Each person was responsible for picking up after themselves, cleaning their rooms (or not) and taking charge of their assigned area for one week. That was all they had to do: personal caretaking, and one area of the home.

Tidiness, not spotlessness, set the standard for the living areas. Before the chore was turned over to the next person, though, the area had to be super-cleaned: windows and mirrors washed, everything dusted, thorough vacuuming on the inside. Since the rotation was at the end of the weekend, it required a about an hour on Saturday or Sunday to spit shine. Outside duty included a clean patio, yard chores, garbage put out on collection day, and washing the car sometime during the week.

Laundry for five people meant a couple of loads washed, dried, and folded every day; by Sunday night, there was to be nothing in the hamper. Each person was responsible for putting away their own clean clothes. The "laundry slave" for the week took care of putting away linens. Nobody ironed; that chore fell by the wayside along with nit-picking standards. The only critical ironing--Dad's work shirts--went to a commercial laundry.

Cooking meant planning and preparing a daily dinner meal that included a main dish, salad and a vegetable within a weekly budget. It also meant cleaning and sanitizing the kitchen before bed.

The weekend before the plan went into effect, everyone canceled all outside plans and told friends not to visit. The phone ringer was turned off and the answering machine volume turned down.

The family created an orderly house. They moved furniture and vacuumed under it, dusted around every book and candle, washed windows, scrubbed and waxed the kitchen floor. The basket of mismatched socks went away. Bags and boxes went to the thrift store, and out of season clothes were stored in labeled boxes. They made a shopping trip to stock up staples: groceries, cleaning supplies, paper products. This established an atmosphere of working together (like it or not, in some instances) and gave everyone a fair starting place.

Of course problems arose. Son, who hated the laundry duty, purposely ruined a load of gentle things. He replaced them from his paycheck. Daughter number one decided that Jello was a vegetable; daughter number two ordered pizza for three nights in a row and ate up a whole week's grocery budget.

Arguments got loud over who was changing clothes too often, or putting clean things back in the hamper, who left a mess in the bathroom or messed up the kitchen in the evenings. Not everybody liked the meals. Sometimes, some areas still got messy. But, overall, the situation was a dramatic improvement over the times when nobody cleaned anything.

But by the end of the first set of five weeks, the advantages of working together far outweighed the disadvantages. The kids learned to put a meal in the crockpot before school. They knew, when they had a chore they hated, that they only had to do this for one week. They all learned to respect each other's work because they all had to do the same thing sooner or later. Everyone knew where responsibility lay.

One more chore was added in after about three months: budgeting and paying bills. This one didn't follow the weekly rotation.
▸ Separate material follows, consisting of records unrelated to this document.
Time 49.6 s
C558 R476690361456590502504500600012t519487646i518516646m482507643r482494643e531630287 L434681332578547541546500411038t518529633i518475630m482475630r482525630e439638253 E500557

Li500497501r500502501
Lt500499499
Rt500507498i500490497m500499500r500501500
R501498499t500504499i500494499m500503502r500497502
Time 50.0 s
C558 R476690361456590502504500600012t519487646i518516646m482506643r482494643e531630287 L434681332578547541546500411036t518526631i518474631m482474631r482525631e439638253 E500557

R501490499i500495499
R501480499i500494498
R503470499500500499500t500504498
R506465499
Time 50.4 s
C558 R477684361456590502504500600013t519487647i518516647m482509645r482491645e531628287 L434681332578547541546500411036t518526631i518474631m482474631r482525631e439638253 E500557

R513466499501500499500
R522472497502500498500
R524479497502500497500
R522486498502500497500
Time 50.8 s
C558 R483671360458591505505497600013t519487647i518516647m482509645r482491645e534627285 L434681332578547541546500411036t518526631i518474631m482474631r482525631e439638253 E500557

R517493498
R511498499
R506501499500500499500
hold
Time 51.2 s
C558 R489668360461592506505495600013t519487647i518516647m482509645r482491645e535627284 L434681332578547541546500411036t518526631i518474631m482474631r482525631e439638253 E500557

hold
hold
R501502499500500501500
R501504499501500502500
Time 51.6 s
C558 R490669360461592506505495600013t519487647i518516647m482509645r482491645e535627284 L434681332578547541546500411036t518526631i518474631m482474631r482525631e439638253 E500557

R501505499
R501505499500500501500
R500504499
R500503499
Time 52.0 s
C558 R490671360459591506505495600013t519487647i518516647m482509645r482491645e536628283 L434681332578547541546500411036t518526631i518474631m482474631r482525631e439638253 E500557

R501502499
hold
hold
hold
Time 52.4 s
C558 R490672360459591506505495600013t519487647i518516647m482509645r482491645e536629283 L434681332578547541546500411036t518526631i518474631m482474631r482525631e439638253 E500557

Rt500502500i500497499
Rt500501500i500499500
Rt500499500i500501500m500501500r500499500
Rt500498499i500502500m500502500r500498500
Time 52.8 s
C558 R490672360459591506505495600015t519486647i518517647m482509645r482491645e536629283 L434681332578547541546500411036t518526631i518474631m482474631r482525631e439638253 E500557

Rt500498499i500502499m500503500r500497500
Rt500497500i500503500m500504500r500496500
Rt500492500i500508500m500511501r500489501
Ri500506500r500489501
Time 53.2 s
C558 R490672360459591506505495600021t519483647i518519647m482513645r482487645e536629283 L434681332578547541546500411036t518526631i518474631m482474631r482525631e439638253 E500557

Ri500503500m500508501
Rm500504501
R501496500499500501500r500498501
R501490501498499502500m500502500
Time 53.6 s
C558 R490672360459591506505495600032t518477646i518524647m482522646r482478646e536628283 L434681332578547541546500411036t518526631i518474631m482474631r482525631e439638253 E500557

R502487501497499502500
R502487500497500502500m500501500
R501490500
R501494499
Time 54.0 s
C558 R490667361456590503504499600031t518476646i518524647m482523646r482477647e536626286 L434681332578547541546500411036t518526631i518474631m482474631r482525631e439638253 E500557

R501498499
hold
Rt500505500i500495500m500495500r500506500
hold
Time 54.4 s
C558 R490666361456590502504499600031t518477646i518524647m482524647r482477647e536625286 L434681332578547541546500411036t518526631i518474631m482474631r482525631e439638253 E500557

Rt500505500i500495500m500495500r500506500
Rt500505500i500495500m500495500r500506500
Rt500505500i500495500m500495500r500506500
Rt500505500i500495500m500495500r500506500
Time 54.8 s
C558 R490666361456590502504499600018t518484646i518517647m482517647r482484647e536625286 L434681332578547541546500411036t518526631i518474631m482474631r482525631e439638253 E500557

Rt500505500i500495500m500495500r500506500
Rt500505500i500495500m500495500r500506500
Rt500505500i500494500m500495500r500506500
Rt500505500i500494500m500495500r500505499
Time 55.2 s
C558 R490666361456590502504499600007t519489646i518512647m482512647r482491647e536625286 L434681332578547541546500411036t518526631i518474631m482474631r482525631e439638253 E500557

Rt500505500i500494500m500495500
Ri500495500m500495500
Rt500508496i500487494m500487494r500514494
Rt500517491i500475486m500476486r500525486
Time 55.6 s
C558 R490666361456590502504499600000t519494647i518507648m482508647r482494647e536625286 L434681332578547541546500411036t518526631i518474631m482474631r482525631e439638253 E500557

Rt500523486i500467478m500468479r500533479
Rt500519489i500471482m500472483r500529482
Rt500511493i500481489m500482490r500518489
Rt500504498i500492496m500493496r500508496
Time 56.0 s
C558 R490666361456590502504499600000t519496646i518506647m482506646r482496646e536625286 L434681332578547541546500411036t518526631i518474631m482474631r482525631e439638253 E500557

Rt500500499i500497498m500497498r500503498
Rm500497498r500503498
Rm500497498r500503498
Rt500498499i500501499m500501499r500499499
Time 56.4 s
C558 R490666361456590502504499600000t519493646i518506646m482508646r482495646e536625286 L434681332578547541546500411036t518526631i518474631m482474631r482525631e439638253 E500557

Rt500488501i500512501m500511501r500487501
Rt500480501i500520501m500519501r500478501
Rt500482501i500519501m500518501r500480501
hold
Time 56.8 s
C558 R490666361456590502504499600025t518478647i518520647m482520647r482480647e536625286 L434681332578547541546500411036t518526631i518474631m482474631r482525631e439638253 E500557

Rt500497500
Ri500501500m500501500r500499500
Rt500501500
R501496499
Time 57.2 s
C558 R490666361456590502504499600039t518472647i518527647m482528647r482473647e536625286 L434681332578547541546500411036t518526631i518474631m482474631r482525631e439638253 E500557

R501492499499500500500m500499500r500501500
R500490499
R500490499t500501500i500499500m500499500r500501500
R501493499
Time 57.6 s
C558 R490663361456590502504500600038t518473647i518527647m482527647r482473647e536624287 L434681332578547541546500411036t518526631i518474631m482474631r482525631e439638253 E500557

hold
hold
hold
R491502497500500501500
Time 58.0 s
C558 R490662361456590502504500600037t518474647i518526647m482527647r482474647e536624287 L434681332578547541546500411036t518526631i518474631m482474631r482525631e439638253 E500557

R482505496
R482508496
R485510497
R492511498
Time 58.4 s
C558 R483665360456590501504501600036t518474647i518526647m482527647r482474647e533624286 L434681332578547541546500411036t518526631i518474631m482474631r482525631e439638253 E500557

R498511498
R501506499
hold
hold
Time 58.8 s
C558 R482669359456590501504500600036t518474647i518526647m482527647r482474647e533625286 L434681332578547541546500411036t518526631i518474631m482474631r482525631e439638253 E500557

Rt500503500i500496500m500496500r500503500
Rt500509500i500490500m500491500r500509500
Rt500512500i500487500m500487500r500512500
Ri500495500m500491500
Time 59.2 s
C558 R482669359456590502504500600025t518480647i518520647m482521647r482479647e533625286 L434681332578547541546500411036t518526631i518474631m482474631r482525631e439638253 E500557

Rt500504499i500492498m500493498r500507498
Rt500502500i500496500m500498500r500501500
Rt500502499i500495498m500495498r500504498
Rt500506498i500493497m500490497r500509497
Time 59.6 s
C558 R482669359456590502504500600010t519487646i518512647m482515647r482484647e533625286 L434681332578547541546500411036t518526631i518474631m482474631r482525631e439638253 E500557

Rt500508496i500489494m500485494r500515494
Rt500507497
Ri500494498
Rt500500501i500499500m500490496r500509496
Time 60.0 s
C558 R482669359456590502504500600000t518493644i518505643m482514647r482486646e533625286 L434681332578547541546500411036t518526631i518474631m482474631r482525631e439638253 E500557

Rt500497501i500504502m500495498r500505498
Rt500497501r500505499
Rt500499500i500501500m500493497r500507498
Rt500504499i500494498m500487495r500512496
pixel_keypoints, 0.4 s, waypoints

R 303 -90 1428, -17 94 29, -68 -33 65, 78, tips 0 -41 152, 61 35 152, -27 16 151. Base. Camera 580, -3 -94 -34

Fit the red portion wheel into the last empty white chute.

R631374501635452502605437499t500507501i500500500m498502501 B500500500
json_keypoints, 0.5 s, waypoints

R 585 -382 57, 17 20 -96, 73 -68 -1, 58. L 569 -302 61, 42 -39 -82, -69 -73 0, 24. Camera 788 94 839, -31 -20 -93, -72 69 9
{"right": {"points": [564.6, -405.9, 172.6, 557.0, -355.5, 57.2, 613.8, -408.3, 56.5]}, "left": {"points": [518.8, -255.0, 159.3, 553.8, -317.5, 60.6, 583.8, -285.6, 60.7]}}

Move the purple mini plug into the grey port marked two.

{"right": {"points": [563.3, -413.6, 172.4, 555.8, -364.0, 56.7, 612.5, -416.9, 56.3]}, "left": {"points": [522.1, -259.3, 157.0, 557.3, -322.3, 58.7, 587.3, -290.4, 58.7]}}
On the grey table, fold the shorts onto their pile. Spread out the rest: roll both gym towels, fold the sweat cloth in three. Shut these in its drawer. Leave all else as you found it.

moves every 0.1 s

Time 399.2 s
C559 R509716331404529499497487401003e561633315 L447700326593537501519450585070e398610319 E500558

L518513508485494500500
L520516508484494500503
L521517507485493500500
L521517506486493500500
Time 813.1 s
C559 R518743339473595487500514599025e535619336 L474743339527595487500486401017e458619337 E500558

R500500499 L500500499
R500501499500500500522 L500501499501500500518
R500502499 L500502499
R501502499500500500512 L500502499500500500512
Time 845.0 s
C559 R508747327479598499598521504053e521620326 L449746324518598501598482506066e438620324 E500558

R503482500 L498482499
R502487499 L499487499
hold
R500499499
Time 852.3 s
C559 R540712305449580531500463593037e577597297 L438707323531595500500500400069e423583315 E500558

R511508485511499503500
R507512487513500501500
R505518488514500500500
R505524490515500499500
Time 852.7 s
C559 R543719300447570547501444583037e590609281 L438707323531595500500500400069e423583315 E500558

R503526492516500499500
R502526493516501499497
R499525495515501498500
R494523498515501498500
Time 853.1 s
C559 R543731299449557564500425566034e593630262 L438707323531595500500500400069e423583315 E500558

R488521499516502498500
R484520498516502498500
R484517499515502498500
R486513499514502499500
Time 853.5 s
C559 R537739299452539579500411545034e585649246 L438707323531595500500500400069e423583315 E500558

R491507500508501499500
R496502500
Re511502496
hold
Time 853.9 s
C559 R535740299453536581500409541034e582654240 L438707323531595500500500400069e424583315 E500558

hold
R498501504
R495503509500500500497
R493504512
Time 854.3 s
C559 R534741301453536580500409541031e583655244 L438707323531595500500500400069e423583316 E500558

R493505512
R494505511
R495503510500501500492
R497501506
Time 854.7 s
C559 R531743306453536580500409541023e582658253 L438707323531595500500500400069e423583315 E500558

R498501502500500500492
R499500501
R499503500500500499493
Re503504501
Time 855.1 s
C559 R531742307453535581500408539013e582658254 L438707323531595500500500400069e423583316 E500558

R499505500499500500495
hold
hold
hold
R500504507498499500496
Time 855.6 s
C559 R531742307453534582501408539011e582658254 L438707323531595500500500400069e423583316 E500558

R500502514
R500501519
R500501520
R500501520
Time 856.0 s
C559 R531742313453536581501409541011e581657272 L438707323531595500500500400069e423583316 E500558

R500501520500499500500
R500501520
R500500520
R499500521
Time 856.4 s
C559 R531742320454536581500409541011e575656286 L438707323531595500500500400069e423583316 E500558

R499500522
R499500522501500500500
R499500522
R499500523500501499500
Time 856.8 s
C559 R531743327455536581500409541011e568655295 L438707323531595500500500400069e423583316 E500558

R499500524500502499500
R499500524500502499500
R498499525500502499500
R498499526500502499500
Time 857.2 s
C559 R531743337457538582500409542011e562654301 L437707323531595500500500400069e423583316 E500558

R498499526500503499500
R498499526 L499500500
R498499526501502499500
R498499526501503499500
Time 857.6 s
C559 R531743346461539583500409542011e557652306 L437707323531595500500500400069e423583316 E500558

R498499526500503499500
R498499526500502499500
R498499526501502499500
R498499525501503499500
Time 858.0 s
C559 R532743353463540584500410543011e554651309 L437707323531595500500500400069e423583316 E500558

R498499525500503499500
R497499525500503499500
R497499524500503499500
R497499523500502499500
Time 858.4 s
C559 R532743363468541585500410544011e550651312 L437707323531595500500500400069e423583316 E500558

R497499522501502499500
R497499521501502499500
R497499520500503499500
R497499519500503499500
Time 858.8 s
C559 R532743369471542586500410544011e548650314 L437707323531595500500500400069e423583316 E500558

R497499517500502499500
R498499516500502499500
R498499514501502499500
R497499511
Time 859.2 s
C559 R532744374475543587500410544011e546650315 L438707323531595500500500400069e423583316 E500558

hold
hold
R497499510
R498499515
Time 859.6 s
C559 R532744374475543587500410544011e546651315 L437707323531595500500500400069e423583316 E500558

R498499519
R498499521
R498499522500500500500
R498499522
Rather, on payday Thursdays for a two month stretch, one of the kids sat down with Mom and Dad to balance the checkbook and write out the checks.

This family kept the basic structure for two years, and it worked. The house became a tidy home where friends were welcomed without embarrassment. Everyone learned that as members of a household, they held responsibility for its management.

Mom got her degree, son left home able to manage an apartment on his own, and the girls were freed from a sense of obligation to perform, single-handedly, the drudge work of creating an organized home for their families.